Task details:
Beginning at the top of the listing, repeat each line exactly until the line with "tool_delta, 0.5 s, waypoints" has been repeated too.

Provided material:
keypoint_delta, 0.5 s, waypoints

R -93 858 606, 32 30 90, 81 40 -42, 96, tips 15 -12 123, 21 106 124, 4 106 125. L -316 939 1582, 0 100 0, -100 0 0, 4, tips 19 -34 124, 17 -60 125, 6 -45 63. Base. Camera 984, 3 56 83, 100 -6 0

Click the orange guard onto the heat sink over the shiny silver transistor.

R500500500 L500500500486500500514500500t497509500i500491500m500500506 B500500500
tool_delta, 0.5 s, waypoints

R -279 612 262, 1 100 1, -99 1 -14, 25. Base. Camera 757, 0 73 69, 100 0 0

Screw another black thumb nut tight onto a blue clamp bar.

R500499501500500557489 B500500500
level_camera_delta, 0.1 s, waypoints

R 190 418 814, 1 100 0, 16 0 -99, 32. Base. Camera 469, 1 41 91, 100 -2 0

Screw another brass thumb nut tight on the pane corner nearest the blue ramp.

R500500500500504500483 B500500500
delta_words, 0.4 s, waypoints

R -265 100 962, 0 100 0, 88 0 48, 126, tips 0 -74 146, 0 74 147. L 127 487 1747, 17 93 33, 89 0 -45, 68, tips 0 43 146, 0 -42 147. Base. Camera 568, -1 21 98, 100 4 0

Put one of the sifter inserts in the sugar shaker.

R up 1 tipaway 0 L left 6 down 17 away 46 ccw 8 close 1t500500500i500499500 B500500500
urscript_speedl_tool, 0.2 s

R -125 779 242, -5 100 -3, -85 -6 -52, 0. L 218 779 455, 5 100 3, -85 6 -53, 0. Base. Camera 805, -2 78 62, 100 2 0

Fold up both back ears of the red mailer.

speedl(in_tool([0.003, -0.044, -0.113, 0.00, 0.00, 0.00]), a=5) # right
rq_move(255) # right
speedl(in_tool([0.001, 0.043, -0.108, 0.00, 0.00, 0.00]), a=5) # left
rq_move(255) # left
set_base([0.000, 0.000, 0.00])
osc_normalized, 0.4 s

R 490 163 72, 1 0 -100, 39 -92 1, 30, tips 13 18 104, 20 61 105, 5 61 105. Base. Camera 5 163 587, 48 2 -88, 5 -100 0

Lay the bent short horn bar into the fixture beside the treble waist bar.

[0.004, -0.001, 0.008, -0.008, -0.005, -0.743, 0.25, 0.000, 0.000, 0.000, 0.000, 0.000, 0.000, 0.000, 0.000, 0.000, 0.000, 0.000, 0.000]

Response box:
keypoint_delta, 0.5 s, waypoints

R -93 858 606, 32 30 90, 81 40 -42, 96, tips 15 -12 123, 21 106 124, 4 106 125. L -316 939 1582, 0 100 0, -100 0 0, 4, tips 19 -34 124, 17 -60 125, 6 -45 63. Base. Camera 984, 3 56 83, 100 -6 0

Click the orange guard onto the heat sink over the shiny silver transistor.

R500500500 L500500500486500500514500500t497509500i500491500m500500506 B500500500
tool_delta, 0.5 s, waypoints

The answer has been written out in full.